Answer: I think that Horizon Forbidden West is worth it for a vast majority of players. Though I might have come off rather negative, I enjoyed the game quite a bit. The time with Aloy and the Forbidden West was much more fun and intriguing than the first game.
In the end, though, it comes down to you. If you liked Horizon Zero Dawn, there is seriously no reason that you should not play this game. It is a much better experience overall and will be absolutely worth your time. If you were like me and did not love Zero Dawn, it could be worth a try at least.
I think you should watch some gameplay videos to see how the combat is before picking whether to pick it up. But if the idea of a better open world format has you interested enough, then I think you should go for it.

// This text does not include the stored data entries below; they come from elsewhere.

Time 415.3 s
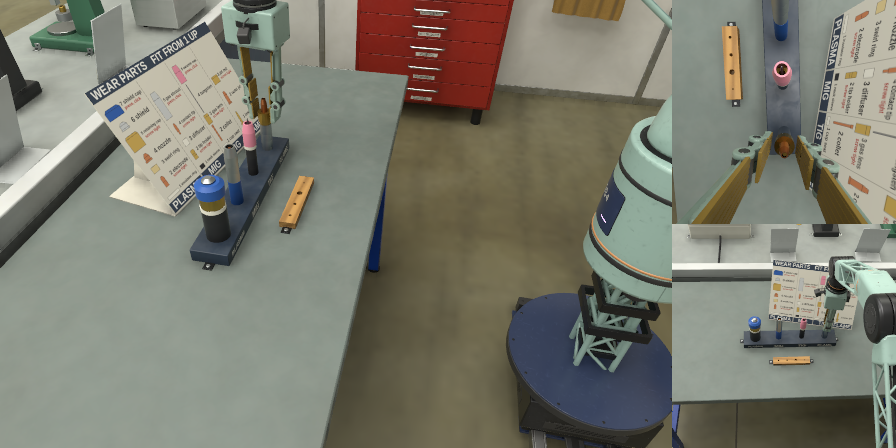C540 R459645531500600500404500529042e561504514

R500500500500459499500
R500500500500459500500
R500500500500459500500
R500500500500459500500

Question: How long is Horizon Forbidden West?
Answer: With an open-world game like this, it will vary depending on your playstyle. For me, it took about 28 and a half hours to get through the main story. However, it is worth mentioning that I did do the main path mostly. At the start of the game, I stuck to doing just about everything I could in the first couple of areas.
But, unfortunately, to get this review done, I had to stick to the main story from there. For the average person, I see it taking roughly 35-40 hours to beat it with some side content. If you’re a completionist, though, I can definitely see your time be double that for everything there is in the game. It basically comes down to your playstyle and preferences.
Question: Do I need to play Horizon Zero Dawn before Forbidden West?
Answer: This might seem controversial but I do not think you need to play Horizon Zero Dawn before Forbidden West. As mentioned in my review, there is a good bit of hand-holding in the beginning. During this time, the game does beat you over the head, so to speak, with the events of the first game.
It acts as if you did not play that game and it is all pretty much unskippable. It is not the best at introducing you to all of the characters from the previous game but I don’t remember them anyway. I was still able to enjoy my time with the game and I don’t see any reason why you can’t, either.
And then there is the fact that Horizon Forbidden West is just a much better gameplay experience. I still think there are some outdated parts of this game and it is even an improvement over the original. Unless you really want to see how much it has improved, I think newcomers should just jump straight into Forbidden West.